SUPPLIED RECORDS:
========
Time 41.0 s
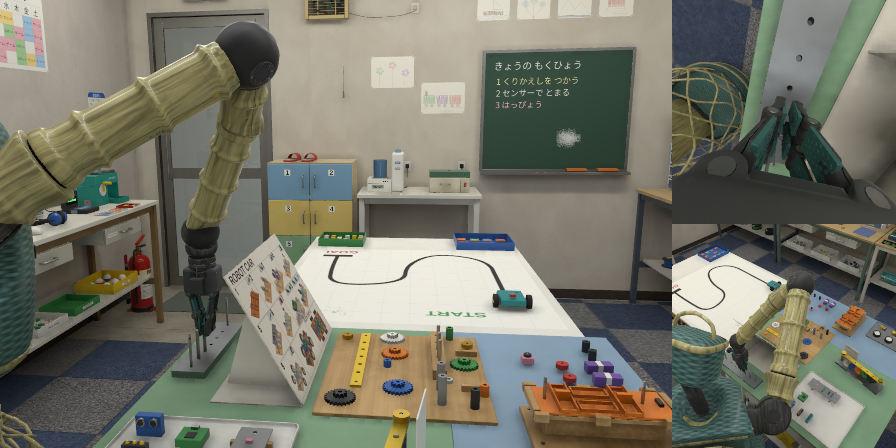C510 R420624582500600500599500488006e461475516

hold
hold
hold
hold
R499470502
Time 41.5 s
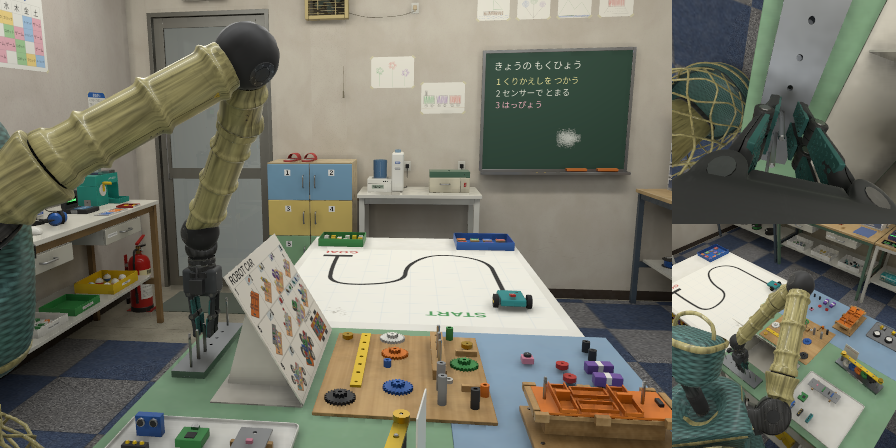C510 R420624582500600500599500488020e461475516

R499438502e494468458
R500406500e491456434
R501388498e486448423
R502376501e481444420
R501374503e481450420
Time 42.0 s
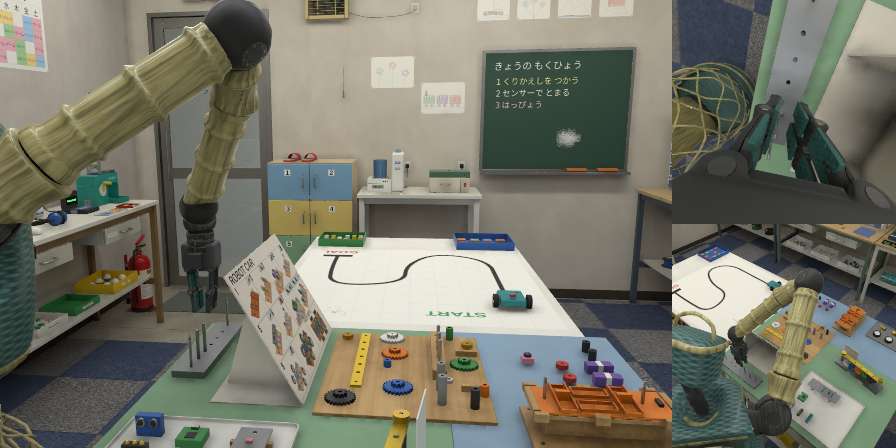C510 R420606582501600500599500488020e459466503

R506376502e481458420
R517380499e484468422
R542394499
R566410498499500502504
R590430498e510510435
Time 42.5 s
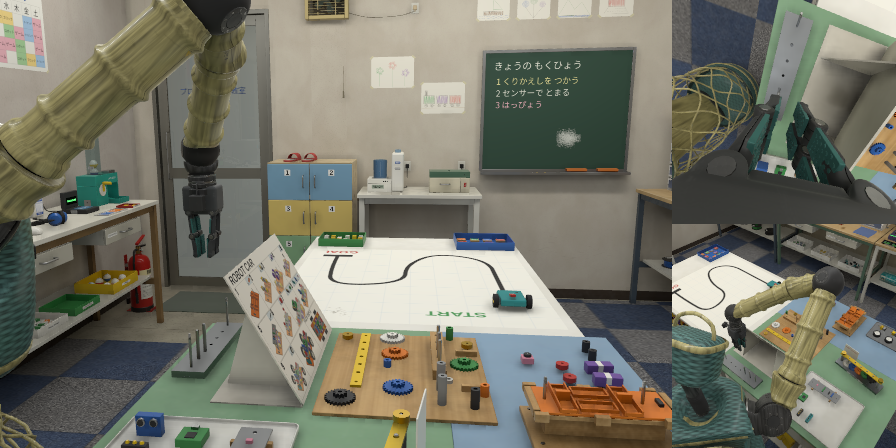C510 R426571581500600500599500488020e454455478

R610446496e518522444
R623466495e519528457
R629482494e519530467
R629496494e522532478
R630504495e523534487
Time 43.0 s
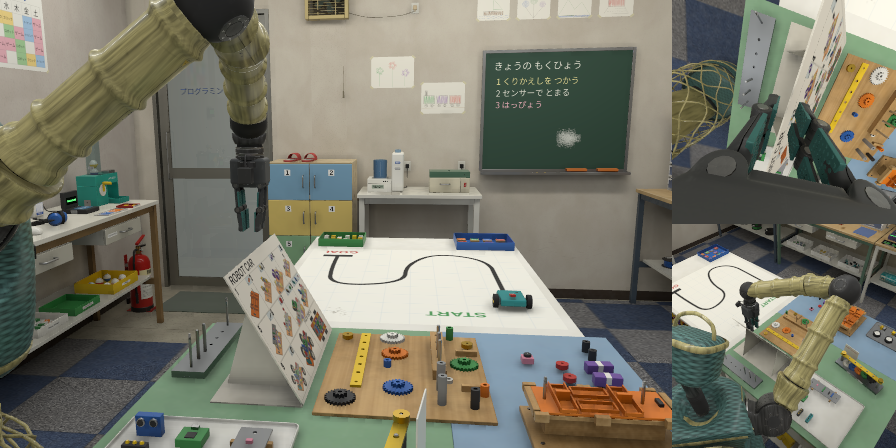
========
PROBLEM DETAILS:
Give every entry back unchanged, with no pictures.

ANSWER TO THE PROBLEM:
Time 41.0 s
C510 R420624582500600500599500488006e461475516

hold
hold
hold
hold
R499470502
Time 41.5 s
C510 R420624582500600500599500488020e461475516

R499438502e494468458
R500406500e491456434
R501388498e486448423
R502376501e481444420
R501374503e481450420
Time 42.0 s
C510 R420606582501600500599500488020e459466503

R506376502e481458420
R517380499e484468422
R542394499
R566410498499500502504
R590430498e510510435
Time 42.5 s
C510 R426571581500600500599500488020e454455478

R610446496e518522444
R623466495e519528457
R629482494e519530467
R629496494e522532478
R630504495e523534487
Time 43.0 s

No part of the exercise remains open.